Daily Pub Board to initiate new faculty and staff newspaper

Chris Miller

The Iowa State Daily Publications Board is making plans for a new, supplemental publication targeted at Iowa State faculty and staff.

Daily officials are hoping to establish the weekly publication, called the University Times, this month, according to documents provided by the board, which has ultimate control over the newspaper.

“It’s something the Daily has been thinking about for a long time,” said Janette Antisdel, the Daily’s general manager. “We think it will be a wonderful opportunity for the university faculty and staff to have their own newspaper.”

Officials are now advertising for a professional editor to run the University Times. The editor, who will hire students to write for the publication, will be under Antisdel’s supervision.

“This is a way to make sure the Daily maintains 100 percent of its student control,” Antisdel said.

But Troy McCullough, editor of the Daily, isn’t so sure.

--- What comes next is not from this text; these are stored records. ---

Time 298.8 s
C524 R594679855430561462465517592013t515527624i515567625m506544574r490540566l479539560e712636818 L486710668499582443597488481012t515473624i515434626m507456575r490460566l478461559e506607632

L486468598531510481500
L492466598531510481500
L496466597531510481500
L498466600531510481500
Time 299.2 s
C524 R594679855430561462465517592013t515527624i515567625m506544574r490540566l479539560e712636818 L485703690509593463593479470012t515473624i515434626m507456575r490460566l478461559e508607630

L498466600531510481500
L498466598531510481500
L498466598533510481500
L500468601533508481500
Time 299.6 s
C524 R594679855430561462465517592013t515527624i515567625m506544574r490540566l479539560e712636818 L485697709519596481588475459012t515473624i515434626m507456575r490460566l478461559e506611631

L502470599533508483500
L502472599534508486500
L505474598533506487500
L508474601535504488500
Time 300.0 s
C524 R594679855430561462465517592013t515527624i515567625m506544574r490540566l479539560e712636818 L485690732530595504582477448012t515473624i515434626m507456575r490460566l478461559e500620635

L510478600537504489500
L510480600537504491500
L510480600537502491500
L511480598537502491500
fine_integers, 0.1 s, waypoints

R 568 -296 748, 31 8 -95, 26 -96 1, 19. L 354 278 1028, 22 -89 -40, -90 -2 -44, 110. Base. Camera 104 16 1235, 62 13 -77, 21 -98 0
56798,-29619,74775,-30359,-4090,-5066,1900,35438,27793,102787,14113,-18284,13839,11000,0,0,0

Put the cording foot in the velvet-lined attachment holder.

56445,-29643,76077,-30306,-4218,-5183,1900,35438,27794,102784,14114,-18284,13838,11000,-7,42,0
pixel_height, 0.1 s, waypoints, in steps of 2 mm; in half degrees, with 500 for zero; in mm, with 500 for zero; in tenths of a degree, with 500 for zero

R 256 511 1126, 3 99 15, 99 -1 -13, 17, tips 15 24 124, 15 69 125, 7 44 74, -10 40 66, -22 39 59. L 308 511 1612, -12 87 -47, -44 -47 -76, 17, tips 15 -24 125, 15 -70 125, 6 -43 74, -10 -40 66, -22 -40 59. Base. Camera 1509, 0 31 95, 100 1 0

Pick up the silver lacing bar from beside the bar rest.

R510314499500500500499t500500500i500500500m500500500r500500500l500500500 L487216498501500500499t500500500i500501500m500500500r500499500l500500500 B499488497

“It greatly concerns me that the editor will be a professional,” McCullough said. “We have never produced a publication headed by a professional editor. The impact this has on the possibility of future professionals in the newsroom is a little more hazy.”

McCullough said he agreed with the proposal because it was the “lesser of two evils.” He said by having the professional report to Antisdel, as opposed to him, the Daily will remain as independent as possible from the University Times.

He said, however, that board members may be acting too hastily in undertaking a new publication. “I honestly don’t know if it’s necessary or not,” McCullough said.

Board minutes indicate that McCullough is in the minority.

Antisdel said budget concerns are also paramount.

“Any time the Daily takes a look at its finances, you have to look at ways to off-set the increasing cost of newsprint,” Antisdel said. Through the University Times, Daily officials are hoping to guard against sacrificing campus advertising dollars to the Ames Daily Tribune, one of the Daily’s chief competitors, according to the board’s August minutes.

Soaring newsprint costs have forced newspapers across the country to juggle budgets.